There are many major advantages to freelancing: from flexible hours to having much more control over your working conditions. But there is one well-established down-side: late payments. Now, however, the small business commissioner Paul Uppal is introducing a new ‘traffic light’ scheme to clamp down on what has been described as the ‘scourge of the self-employed’.
Research by IPSE, the Association of Independent Professionals and the Self-Employed, has shown that the average freelancer spends no less than 20 days a year chasing late payments from clients. Worse – a small but significant minority of clients have been known to not pay their freelancers at all.

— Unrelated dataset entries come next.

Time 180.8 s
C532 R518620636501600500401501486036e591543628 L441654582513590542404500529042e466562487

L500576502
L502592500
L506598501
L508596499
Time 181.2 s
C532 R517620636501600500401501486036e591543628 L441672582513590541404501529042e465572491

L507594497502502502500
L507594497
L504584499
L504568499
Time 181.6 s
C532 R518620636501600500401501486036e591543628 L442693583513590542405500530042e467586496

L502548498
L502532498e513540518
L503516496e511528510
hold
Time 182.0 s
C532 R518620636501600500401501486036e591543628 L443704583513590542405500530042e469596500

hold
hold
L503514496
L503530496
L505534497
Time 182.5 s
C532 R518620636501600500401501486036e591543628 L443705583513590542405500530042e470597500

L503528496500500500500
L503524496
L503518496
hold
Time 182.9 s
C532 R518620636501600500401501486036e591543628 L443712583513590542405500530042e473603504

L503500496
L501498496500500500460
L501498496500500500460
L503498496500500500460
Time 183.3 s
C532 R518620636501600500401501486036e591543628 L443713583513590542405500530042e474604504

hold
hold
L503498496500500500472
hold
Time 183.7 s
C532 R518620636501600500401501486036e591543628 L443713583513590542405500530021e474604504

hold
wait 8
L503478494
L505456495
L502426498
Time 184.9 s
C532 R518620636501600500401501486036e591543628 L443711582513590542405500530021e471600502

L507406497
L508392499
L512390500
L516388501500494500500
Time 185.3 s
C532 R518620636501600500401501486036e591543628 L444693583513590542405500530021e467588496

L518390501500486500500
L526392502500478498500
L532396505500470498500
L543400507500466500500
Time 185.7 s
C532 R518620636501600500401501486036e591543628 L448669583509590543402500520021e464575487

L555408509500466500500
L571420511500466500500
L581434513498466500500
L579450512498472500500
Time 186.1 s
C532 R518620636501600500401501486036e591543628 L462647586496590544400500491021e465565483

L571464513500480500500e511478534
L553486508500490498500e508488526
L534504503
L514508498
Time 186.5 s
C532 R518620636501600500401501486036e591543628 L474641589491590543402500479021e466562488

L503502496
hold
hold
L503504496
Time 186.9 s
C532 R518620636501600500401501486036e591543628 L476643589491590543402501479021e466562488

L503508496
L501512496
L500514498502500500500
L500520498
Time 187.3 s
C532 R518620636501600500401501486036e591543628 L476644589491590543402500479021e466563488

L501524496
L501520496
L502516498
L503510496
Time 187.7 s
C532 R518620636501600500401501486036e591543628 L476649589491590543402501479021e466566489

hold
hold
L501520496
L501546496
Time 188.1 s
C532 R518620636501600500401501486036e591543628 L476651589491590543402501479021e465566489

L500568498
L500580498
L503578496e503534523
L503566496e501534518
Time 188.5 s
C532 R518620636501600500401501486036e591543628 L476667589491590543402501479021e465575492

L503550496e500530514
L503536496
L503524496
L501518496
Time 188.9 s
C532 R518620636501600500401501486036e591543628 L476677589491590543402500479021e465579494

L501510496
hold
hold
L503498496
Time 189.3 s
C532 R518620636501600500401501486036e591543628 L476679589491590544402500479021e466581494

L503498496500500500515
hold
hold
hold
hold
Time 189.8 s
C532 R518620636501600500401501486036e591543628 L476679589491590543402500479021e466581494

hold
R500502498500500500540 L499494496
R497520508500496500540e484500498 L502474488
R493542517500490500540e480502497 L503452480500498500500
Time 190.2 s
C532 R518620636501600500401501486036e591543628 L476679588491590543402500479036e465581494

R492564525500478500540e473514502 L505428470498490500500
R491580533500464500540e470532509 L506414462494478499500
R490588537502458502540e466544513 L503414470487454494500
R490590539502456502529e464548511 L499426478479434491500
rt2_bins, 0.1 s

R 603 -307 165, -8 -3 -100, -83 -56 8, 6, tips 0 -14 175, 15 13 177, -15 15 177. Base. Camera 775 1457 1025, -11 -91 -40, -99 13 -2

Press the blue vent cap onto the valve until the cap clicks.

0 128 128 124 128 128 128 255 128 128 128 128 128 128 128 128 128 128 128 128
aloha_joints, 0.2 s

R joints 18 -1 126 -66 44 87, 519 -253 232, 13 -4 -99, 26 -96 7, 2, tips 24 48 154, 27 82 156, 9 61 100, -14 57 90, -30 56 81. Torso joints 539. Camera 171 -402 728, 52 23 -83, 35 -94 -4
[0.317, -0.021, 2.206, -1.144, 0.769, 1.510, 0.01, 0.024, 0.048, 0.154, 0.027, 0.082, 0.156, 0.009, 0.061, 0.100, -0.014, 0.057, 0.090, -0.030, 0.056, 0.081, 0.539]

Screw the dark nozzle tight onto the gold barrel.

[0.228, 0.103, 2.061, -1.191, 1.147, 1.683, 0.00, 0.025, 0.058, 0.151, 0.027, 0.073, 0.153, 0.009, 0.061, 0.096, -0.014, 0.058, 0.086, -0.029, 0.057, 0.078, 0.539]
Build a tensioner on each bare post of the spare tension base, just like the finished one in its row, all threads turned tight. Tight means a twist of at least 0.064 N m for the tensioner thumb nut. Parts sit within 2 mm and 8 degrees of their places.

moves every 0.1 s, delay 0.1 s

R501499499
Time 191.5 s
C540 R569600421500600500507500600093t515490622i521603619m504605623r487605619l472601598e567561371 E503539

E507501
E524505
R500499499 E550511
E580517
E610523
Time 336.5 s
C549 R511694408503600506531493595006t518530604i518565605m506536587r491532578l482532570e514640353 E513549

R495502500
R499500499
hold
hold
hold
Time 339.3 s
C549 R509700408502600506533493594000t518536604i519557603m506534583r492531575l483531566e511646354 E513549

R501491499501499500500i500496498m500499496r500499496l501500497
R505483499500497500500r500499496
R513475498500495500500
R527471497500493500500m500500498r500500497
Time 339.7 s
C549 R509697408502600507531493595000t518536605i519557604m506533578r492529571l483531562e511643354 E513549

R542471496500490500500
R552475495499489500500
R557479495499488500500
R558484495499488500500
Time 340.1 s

IPSE’s research suggests freelancers lose an average of £5,400 on work they simply haven’t been paid for. The FSB (Federation of Small Businesses) has also estimated that late and non-payment cause approximately 50,000 small businesses to fail every year.
The good news is that more and more people in industry and government are waking up to the problem.
For a long time, business groups including IPSE and the FSB pushed for the creation of a small business commissioner. Based on a model already used in Australia, the idea was that they would act as a ‘champion’ for small businesses and the self-employed and reform the UK’s poor payment culture.
Well, last January the government listened and appointed former MP Paul Uppal as the UK’s first small business commissioner
Over the last year, however, there were concerns the new ‘champion of the self-employed’ had not been given the powers he needed to truly clamp down on late payments. But with the announcement this January of a new ‘traffic light system’ to target late-paying clients, things may be starting to change.
Since 2017, large companies have been required to report their payment practices twice a year. The new traffic light system will use this data to flag up repeated late-payers with a red light, so freelance suppliers can avoid them. Businesses that fail to report their payment practices will also receive a red light under the new system.
Uppal said: “Our ambition is to help small businesses make more informed choices when deciding which larger businesses they are going to trade with. A traffic light system would be a simple and effective visual way of highlighting which larger businesses are paying promptly and are working in partnership with their supply chain.”